ImmunoOncoAtlas: Towards Next Generation Immuno-Oncology
Abstract
ImmunoOncoAtlas is a next-generation open dataset for AI-driven immuno-oncology, centered on tumor-specific T cells (TSTs) within the tumor immune microenvironment. It supports two tasks: (i) predicting context-specific mechanisms of TST activation, exhaustion, and suppression, and (ii) recommending novel interventions—target combinations, dosing regimens, and next-generation antibodies—with improved efficacy–toxicity trade-offs. Uniquely, it fuses full-text, figure-aware research articles with annotated therapeutic patents, aligned via paragraph-/figure-level provenance and enriched with metadata (cancer type, cell subtype, intervention class, outcomes, toxicity) to yield mechanism→outcome labels at scale.
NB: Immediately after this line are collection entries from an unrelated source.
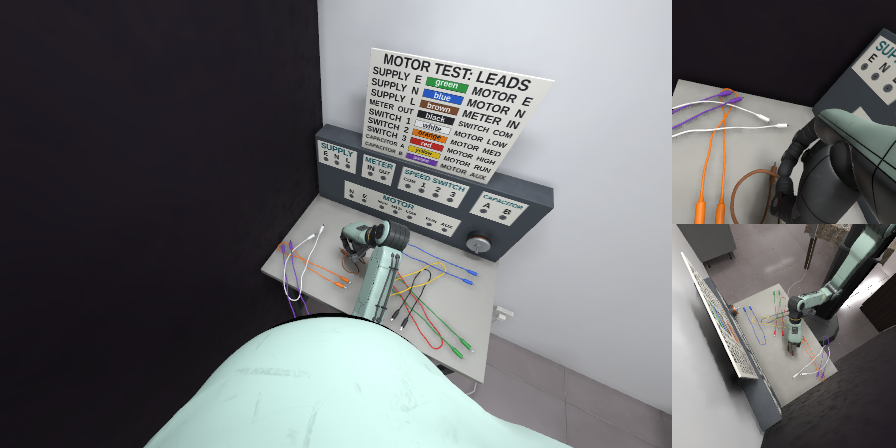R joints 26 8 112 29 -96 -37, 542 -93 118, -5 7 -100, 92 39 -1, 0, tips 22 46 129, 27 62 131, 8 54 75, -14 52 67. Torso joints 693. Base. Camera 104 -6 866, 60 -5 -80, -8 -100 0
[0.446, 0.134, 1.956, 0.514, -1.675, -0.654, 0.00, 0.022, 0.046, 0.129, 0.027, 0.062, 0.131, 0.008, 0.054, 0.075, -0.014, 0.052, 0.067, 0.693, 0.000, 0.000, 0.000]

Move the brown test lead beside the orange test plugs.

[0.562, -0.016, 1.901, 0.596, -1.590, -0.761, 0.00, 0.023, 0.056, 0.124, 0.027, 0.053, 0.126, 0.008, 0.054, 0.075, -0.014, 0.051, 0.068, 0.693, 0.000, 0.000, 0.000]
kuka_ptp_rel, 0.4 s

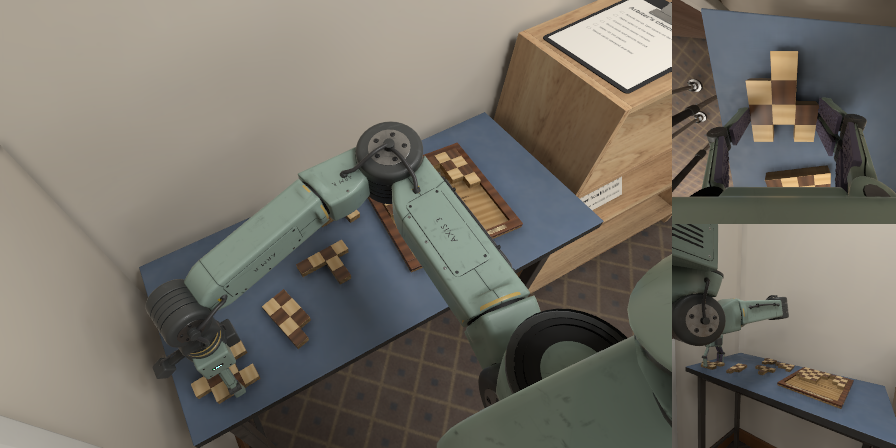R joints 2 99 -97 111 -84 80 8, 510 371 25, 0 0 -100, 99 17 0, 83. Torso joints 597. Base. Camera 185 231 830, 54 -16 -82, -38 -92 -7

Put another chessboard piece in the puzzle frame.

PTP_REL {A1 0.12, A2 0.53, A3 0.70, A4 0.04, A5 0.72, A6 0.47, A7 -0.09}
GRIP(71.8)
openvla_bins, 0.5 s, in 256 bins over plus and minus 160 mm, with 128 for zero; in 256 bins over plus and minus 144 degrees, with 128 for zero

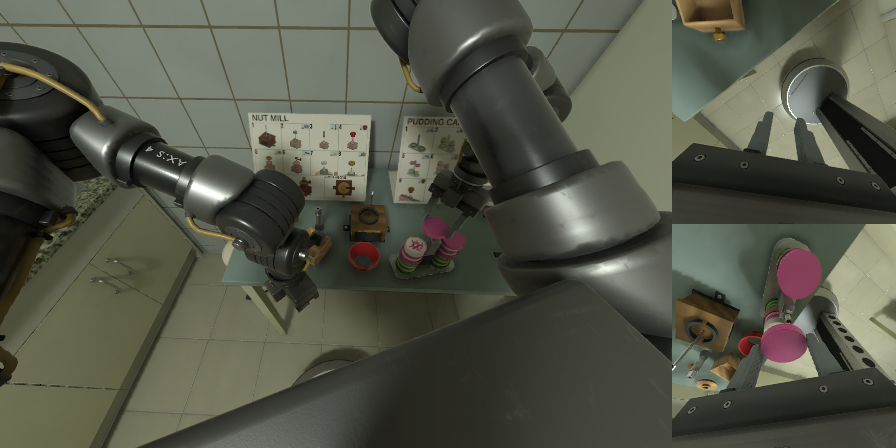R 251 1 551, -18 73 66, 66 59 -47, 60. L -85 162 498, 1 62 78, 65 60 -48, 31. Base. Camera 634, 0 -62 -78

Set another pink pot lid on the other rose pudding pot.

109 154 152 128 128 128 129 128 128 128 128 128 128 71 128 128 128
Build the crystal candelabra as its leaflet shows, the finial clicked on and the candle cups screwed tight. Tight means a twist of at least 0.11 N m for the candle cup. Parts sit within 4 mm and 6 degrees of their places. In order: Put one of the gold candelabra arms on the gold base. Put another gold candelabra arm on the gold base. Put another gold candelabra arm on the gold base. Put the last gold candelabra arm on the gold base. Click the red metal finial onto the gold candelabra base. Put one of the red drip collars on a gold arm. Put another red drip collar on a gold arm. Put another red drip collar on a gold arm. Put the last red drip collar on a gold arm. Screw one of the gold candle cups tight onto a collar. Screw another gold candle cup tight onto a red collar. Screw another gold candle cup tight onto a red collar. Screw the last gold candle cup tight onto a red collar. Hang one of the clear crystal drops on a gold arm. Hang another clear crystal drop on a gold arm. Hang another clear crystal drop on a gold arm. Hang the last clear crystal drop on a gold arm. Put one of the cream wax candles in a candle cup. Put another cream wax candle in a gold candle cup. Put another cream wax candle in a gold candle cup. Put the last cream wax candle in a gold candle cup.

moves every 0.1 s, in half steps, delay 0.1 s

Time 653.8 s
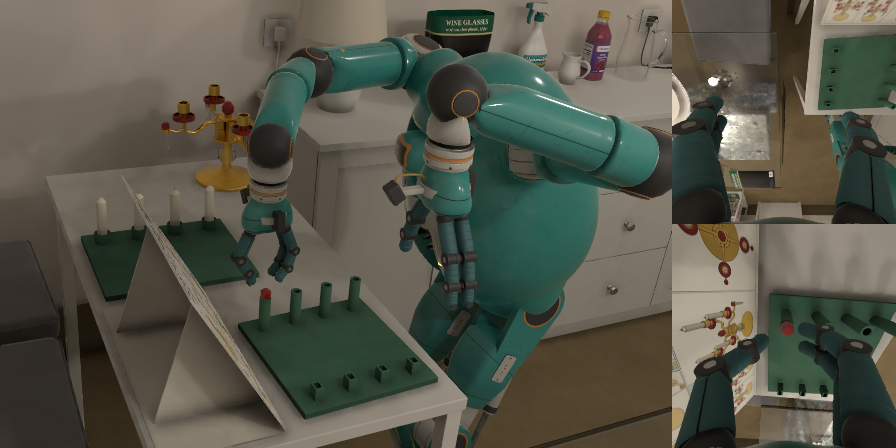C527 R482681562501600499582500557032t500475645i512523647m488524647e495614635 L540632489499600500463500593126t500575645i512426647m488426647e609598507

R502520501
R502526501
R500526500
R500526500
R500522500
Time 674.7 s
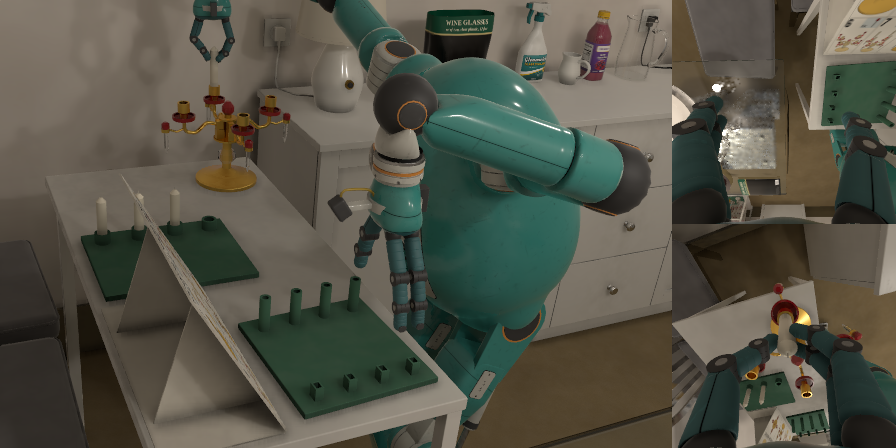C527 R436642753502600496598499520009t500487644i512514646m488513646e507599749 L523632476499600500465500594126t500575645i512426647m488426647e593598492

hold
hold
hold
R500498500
Feasibility and rigor follow an agentic, human-in-the-loop pipeline: agentic sourcing with expert triage; multimodal AI pre-annotation with human aggregation; and a closed-loop “digital peer review” for inconsistency detection and active learning. We will release the schema, guidelines, a seed corpus, and baselines for prediction and recommendation. By providing a shared, mechanistic substrate, ImmunoOncoAtlas aims to become an “ImageNet” for tumor immunology.